President Chandrika Kumaratunga and Prime Minister Ranil Wickremesinghe argue about nearly everything, from who will give important speeches to who will head what government ministry.

But the most bitter topic is the peace process.

Both insist they want peace for this embattled island nation, where two decades of civil war have cost the lives of 65,000 people, as ethnic Tamil rebels have fought to carve out a homeland in the country's northeast, dominated by the Hindu Tamils.

Wickremesinghe signed a February last year Norwegian-brokered ceasefire agreement with rebels that ended the fighting. Six rounds of talks aimed at finding a political solution were held before the rebels walked out in April.

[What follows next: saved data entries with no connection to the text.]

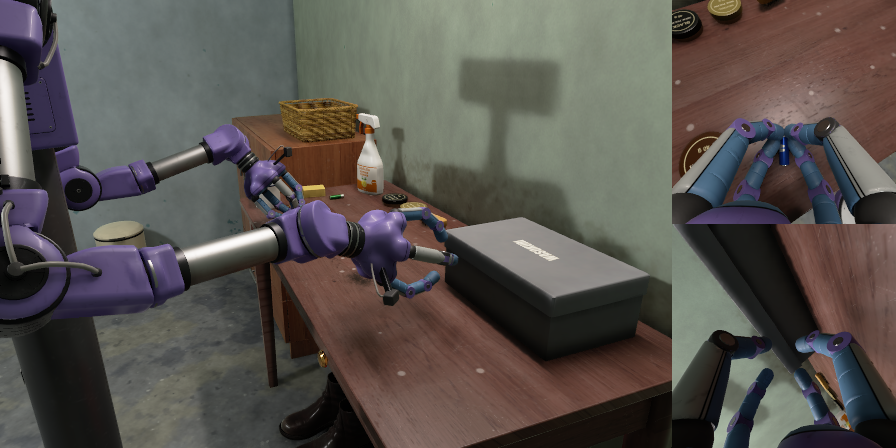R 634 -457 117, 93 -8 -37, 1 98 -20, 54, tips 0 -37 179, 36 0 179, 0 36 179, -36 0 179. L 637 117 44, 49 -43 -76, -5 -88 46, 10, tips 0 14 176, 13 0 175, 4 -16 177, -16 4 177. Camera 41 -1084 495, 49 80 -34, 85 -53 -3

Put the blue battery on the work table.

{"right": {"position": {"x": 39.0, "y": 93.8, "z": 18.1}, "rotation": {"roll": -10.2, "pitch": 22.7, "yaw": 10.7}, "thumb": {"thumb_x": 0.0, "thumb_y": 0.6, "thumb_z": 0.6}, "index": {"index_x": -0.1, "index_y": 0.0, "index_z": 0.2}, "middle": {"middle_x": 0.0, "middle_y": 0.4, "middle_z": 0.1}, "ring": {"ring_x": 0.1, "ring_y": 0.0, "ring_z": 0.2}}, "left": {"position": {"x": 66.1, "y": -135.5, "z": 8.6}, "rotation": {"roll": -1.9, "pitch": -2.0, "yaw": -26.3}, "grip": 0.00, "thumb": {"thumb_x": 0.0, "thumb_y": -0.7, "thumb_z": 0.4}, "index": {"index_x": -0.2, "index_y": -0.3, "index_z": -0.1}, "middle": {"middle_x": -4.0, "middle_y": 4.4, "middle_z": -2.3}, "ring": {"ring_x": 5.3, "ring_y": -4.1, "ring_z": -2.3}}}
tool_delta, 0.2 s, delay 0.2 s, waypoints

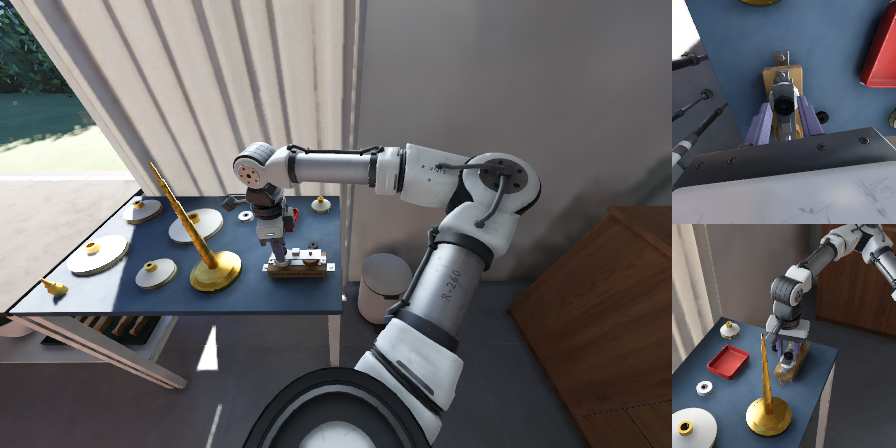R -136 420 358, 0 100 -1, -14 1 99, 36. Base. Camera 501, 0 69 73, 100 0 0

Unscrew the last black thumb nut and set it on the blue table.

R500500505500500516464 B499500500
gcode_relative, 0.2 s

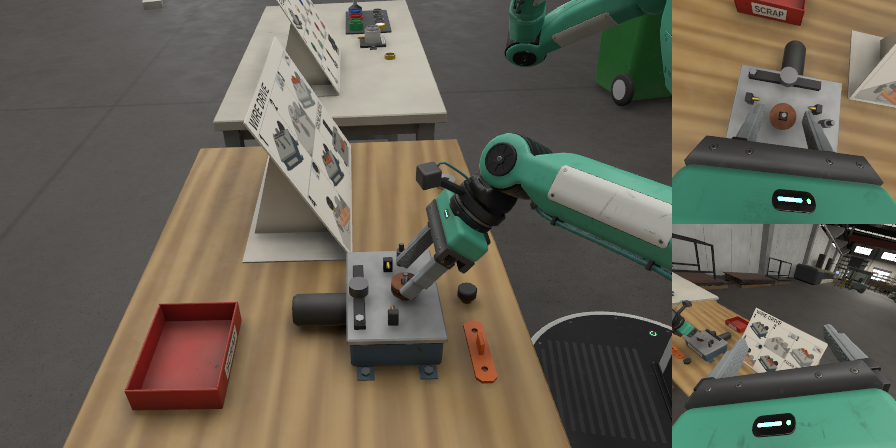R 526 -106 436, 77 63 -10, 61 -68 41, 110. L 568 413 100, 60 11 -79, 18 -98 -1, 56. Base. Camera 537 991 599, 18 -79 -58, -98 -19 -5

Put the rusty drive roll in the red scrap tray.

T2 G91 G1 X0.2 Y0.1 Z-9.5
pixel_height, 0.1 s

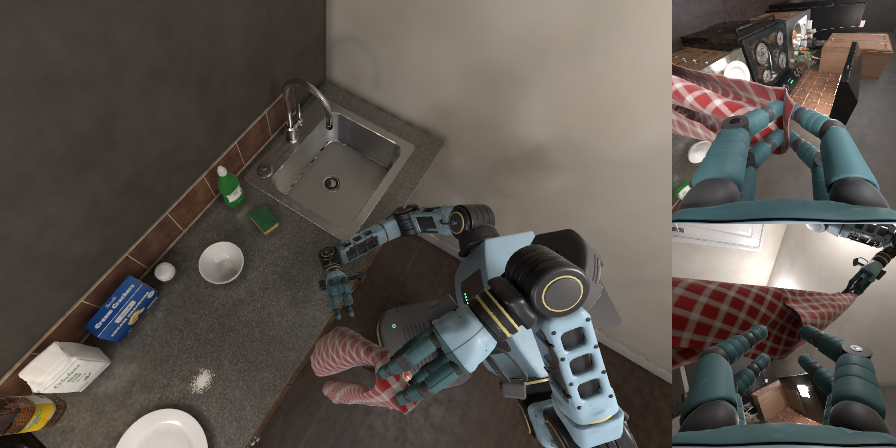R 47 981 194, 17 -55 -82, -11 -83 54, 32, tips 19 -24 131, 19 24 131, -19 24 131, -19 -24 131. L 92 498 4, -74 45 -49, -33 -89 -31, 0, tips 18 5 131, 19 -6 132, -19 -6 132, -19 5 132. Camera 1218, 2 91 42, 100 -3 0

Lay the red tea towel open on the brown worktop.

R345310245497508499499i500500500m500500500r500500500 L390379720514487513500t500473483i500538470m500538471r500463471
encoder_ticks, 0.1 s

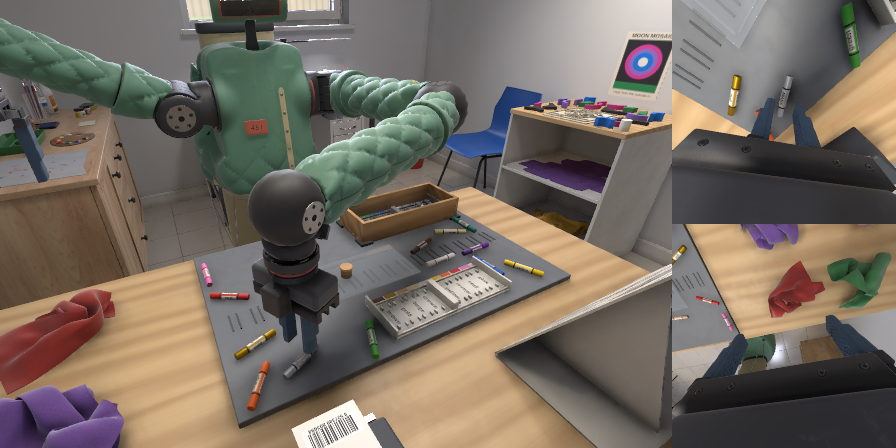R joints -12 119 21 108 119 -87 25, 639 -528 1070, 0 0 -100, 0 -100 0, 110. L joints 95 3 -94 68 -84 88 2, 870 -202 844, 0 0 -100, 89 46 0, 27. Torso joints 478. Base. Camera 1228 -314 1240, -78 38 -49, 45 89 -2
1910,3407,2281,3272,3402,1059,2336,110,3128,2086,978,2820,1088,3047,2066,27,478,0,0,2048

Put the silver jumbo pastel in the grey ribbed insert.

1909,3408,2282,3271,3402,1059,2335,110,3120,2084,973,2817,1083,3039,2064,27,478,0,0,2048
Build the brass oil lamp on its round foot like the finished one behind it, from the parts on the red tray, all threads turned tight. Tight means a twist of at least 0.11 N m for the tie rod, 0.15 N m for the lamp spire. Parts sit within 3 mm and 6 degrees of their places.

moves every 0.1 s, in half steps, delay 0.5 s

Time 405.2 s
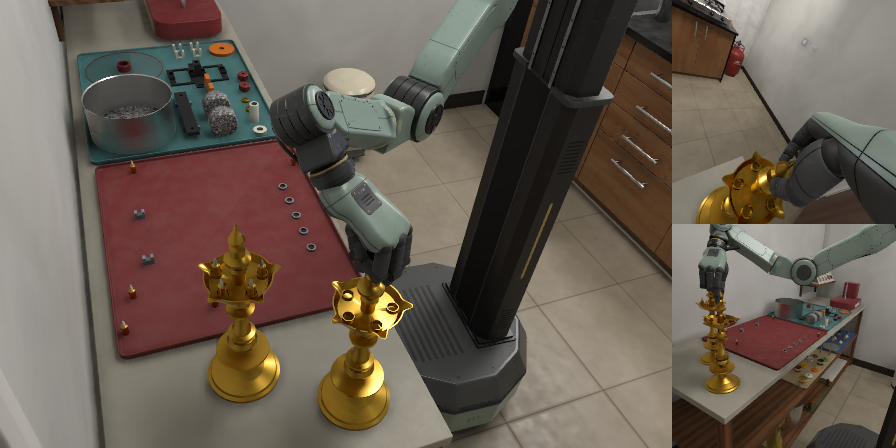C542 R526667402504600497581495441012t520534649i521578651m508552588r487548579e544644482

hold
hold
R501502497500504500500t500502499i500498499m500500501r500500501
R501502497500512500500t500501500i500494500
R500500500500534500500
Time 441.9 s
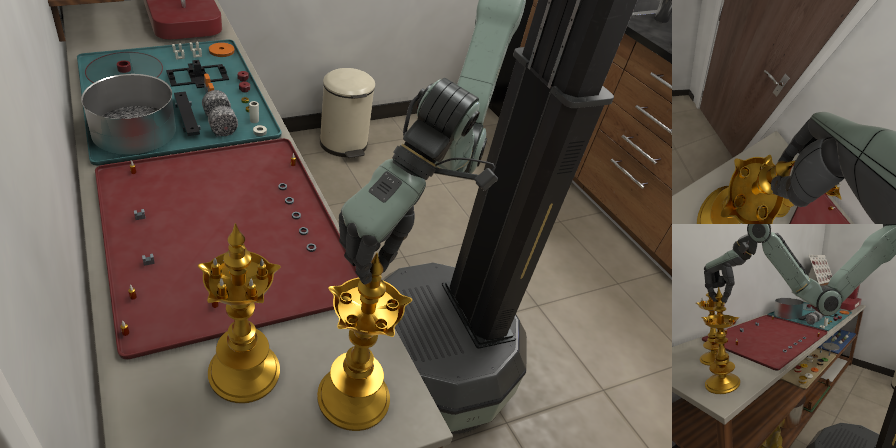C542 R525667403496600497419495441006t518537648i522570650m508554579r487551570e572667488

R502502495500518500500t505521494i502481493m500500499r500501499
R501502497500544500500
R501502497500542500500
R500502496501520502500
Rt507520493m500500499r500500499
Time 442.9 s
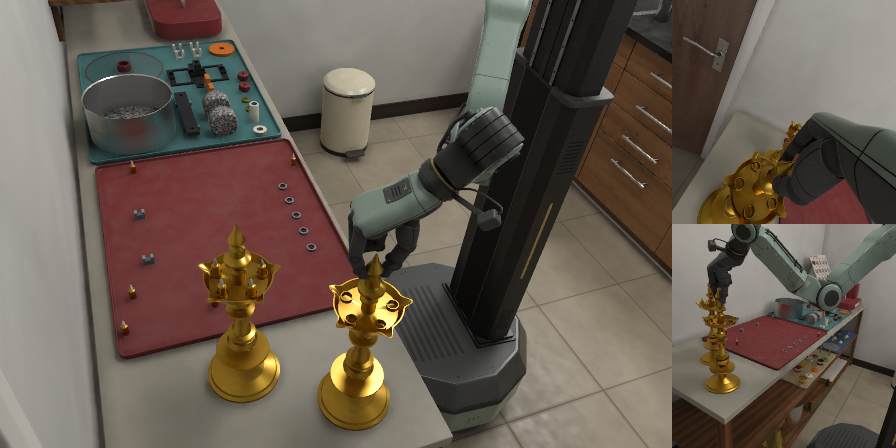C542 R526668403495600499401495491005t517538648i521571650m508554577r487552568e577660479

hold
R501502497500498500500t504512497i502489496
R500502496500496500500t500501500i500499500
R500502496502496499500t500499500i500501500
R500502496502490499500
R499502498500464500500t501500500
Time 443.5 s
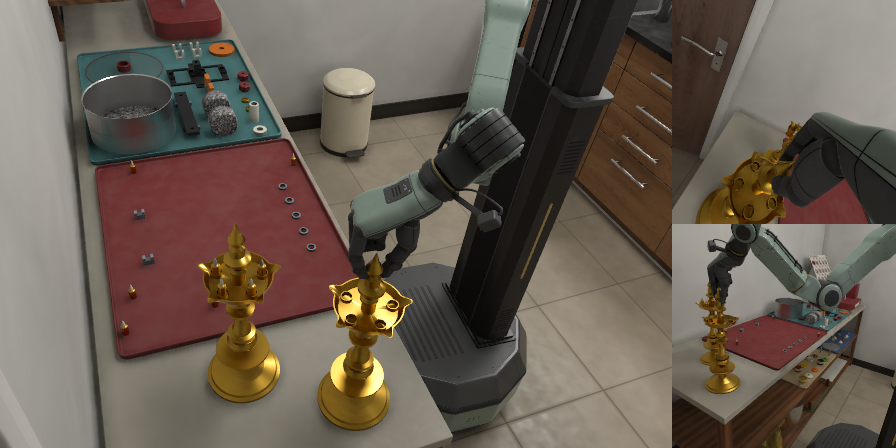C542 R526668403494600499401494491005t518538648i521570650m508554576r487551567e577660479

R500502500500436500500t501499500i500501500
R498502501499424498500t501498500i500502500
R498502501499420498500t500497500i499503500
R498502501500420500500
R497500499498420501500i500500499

Kumaratunga says the prime minister caved in to Tiger demands for autonomy without insisting they disarm first, or stop violating human rights.

In an 11-page letter in October, Kumaratunga blasted Wickremesinghe for putting the country's security at risk in the name of peace.

Repeatedly, she has threatened to use her broad powers to fire the prime minister and dissolve parliament.

The animosity between the two is likely to further intensify when the rebels spell out their demands for political and financial authority in the northeast. Their proposals were expected to be released tomorrow.

Sri Lanka's sharp political divisions have many worried.

"A united voice in this crucial time ... is critical to move forward successfully," US Assistant Secretary of State for South Asian Affairs Christina Rocca said during a May visit.

The feud climaxed at the international level in early September, when the two leaders were unable to agree on who would represent Sri Lanka at the UN General Assembly.

Kumaratunga eventually gave in, saying she would not attend. She told UN Secretary General Kofi Annan that her absence was "due to the situation at home."

The bickering has given the rebels more excuses to stay away from the negotiating table.

"Your administration is unstable and caught up in a ferocious cohabitation war with the all-powerful president," Anton Balasingham, the chief rebel negotiator, wrote in a letter to Wickremesinghe in June.

Unsurprisingly, the two put the blame on each other.

Kumaratunga's spokesman, Harim Peiris, says Wickremesinghe ignores her.

But Kumaratunga declined to meet Wickremesinghe before he left for the UN, saying she was "indisposed." She has refused to meet with him on several other occasions.

Raised in Sri Lanka's small political elite, the two were friends as children. That ended when their political careers took off.

Kumaratunga was re-elected president in December 1999, three days after the Tigers tried to kill her in a suicide attack. She rode a sympathy vote to narrowly defeat Wickremesinghe and installed her aged mother as prime minister.